00:17:25 This proposal emphasizes mixing Ruby and C languages so that developers can opt for either approach based on their needs.
00:17:51 For cases demanding complex features, Ruby capabilities would be beneficial, but we can still tap into the efficiency of C code when performance mandates it.
00:18:21 However, we must remain mindful of potential pitfalls surrounding timing issues, such as garbage collection and method invocation.
00:18:50 Ultimately, achieving a balance in interpreter design prompts the careful and strategic implementation of Ruby methods.
00:19:16 In doing so, I plan to unveil various hacking techniques that may contribute to a more rapid Ruby interpreter implementation.
00:19:42 I worked on enhancing the compiled binary format to yield improved startup times in Ruby programs.
00:20:06 As I discussed the theoretical framework, time constraints prevented me from delving into more technical details, so I focused on the digestible key aspects.
00:20:35 The first technical improvement involved the implementation of foreign function interfaces using new instruction types.

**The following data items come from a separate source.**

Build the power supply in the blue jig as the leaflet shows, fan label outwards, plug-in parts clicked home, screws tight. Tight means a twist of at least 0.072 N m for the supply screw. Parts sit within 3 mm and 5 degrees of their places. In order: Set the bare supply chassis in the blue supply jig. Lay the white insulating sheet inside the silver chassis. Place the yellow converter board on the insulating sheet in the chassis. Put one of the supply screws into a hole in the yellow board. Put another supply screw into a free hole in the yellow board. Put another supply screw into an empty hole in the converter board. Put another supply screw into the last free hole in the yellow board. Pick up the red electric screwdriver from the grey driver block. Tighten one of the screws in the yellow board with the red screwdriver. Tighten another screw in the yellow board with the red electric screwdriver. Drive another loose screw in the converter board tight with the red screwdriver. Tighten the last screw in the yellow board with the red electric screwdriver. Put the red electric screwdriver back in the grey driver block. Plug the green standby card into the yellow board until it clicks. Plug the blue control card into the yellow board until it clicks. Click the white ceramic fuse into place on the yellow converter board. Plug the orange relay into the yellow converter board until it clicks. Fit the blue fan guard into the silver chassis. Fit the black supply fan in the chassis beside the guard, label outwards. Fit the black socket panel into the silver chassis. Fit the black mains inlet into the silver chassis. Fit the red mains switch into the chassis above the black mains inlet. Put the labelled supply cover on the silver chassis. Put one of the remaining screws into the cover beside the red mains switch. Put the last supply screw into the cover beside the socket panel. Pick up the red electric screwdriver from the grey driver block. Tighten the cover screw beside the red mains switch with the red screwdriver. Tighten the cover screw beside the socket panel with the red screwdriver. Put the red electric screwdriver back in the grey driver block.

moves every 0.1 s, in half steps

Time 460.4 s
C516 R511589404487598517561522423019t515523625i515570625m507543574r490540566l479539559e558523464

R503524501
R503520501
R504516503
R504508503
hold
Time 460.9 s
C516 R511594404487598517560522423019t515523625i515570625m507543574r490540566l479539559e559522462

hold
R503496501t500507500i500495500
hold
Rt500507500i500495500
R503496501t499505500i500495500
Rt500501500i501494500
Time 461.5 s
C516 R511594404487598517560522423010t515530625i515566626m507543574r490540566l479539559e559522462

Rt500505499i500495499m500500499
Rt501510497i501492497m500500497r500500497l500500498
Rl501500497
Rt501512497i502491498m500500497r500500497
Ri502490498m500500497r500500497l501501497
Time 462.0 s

00:20:55 In summary, by introducing new virtual machine instructions, we are better positioned to streamline function calls and reduce overhead.
00:21:18 This optimization results in faster execution times, which we can measure against both C implementations and previous Ruby implementations.
00:21:43 It’s critical that we also consider maintaining the essence of Ruby code while minimizing the complexity introduced by C code in the underlying implementation.
00:22:08 Optimizing parameters and supporting keyword arguments are areas that we are currently looking into for further enhancement.
00:22:33 The future agenda includes introducing overloading mechanisms in our designs to push performance improvements, hence implementing a Ruby to C seamless interaction.
00:23:00 While I might not get to dive into the compilation binary format details today, I want to emphasize its role in improving Ruby's efficiency.
00:23:27 Currently, our framework is set to provide support for larger binaries and improve data handling through the shared use of compiled elements.
00:23:51 By working on several methods of compilation, we can effectively reduce the startup time for Ruby programs, ensuring performance sustainability.
00:24:20 In the method of lazy loading, the focus is on optimizing the resource allocation based on actual need, avoiding unnecessary memory usage.
00:24:48 This technique has been beneficial, especially in instances where class definitions may be extensive but only a subset is invokeable.
00:25:08 Through analyzing the performance improvements achieved via these optimizations, we've seen considerable reductions in load times.
00:25:32 Ultimately, I aim to demonstrate how our ideas can bind Ruby and C together while producing exceptional efficiency, thereby addressing modern programming demands.
00:26:06 Thank you so much for your attention during my talk. Your engagement and thoughts are greatly appreciated.